Springtime for Freedom of Religion or Belief: Will Newly Democratic Arab States Guarantee International Human Rights Norms or Perpetuate Their Violation?

David Kirkham, ed., State Responses to Religious Minorities (Ashgate, 2013)

University of Tennessee Legal Studies Research Paper No. 195

Posted: 8 Sep 2012 Last revised: 9 Jun 2014

See all articles by Robert C. Blitt

Robert C. Blitt

University of Tennessee College of Law

Date Written: September 8, 2012

Abstract

The Arab Spring has generated unprecedented and seismic political and social upheaval across the Arab world. The reasons for the outbreak of widespread and vociferous public protest are myriad, but generally understood as including long-simmering resentment of government corruption and repression, underwhelming economic development, chronic unemployment and poor respect for human rights, including the treatment of individuals and groups affiliated with political manifestations of Islam. Despite the initial drama surrounding the street rallies, two years on, the pace of change has grown fitful and uncertain.

The purpose of this chapter is to consider one narrow aspect of the Arab Spring. Namely, what does this historic moment augur for securing the right to freedom of thought, conscience, and religion or belief? Further to this question, how — if at all — have the emerging post-Arab Spring governments differentiated themselves from their predecessors on issues including non-discrimination, equality, freedom of expression and the rights of religious minorities — including Muslims dissenting from state-sanctioned Islam, non-Muslims, new religious movements (NRMs), and nonbelievers? And finally, what role, if any, should the larger international community play in advocating or facilitating the adoption of new constitutional and legislative safeguards designed to uphold international human rights norms?

In the end, this chapter argues that the revolutions hold the promise of correcting years of discriminatory and unequal treatment. However, such an outcome remains contingent upon overcoming a dangerous historical paradox that often finds formerly persecuted groups morphing into the role of persecutor. The direction emerging regimes tip will be determined by a combination of internal and external factors.

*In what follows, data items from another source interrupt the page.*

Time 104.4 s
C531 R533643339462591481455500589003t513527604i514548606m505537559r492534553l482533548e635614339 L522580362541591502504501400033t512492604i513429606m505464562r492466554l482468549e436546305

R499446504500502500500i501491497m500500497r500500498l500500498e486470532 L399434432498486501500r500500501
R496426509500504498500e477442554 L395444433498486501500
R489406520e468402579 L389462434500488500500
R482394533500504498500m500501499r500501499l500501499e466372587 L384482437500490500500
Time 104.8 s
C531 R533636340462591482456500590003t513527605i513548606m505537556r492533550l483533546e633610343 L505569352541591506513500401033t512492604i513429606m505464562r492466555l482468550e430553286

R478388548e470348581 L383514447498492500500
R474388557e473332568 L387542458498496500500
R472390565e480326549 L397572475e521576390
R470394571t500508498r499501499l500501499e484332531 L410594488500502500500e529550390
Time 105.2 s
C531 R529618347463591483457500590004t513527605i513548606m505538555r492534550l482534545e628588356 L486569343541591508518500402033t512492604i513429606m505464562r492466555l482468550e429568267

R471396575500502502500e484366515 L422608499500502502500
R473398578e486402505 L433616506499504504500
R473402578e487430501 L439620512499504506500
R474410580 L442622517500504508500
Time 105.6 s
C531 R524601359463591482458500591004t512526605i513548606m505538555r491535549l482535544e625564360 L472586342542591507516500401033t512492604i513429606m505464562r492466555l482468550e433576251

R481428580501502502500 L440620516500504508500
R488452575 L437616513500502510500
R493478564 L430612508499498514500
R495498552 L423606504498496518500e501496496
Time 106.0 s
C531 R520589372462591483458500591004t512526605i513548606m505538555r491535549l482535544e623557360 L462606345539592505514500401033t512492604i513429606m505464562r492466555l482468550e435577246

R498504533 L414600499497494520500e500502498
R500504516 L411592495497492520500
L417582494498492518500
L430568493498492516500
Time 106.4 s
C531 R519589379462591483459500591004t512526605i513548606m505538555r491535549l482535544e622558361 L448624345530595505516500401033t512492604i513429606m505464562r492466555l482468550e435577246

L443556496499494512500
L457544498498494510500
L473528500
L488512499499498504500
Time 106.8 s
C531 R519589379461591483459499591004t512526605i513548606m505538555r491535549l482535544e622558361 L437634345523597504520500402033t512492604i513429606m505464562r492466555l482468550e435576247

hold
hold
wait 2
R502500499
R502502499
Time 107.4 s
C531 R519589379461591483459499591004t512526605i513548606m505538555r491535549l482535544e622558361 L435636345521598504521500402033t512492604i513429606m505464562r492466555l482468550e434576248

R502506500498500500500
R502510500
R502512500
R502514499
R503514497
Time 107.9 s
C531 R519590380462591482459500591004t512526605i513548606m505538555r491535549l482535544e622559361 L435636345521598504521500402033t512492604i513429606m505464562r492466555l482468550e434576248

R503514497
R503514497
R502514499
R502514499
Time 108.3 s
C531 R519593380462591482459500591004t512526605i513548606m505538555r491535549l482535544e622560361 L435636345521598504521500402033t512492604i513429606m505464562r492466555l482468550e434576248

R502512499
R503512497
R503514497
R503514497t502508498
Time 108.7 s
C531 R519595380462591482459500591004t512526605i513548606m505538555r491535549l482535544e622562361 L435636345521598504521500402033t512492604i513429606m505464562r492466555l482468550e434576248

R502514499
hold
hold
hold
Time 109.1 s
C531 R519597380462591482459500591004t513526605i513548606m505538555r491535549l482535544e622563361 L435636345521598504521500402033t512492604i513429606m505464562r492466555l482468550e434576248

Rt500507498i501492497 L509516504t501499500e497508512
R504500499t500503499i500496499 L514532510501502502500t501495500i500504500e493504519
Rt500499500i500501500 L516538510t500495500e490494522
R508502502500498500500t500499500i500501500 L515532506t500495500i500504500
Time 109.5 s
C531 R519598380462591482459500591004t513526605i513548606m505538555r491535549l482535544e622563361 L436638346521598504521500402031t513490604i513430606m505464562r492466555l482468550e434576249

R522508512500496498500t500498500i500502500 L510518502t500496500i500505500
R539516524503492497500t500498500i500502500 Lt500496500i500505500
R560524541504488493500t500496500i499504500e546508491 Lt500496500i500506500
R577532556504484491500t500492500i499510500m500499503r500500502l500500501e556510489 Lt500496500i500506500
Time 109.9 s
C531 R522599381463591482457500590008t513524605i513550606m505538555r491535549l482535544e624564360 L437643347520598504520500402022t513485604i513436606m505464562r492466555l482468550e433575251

Keywords: Arab Spring, human rights, freedom of religion, religious freedom, Islam, defamation, Egypt, Tunisia, Libya, United Nations, constitution, sharia

JEL Classification: K10, K19, K30, K33, K39

Suggested Citation

Blitt, Robert C., Springtime for Freedom of Religion or Belief: Will Newly Democratic Arab States Guarantee International Human Rights Norms or Perpetuate Their Violation? (September 8, 2012). David Kirkham, ed., State Responses to Religious Minorities (Ashgate, 2013); University of Tennessee Legal Studies Research Paper No. 195. Available at SSRN: https://ssrn.com/abstract=2143681 or http://dx.doi.org/10.2139/ssrn.2143681

Robert C. Blitt (Contact Author)

University of Tennessee College of Law ( email )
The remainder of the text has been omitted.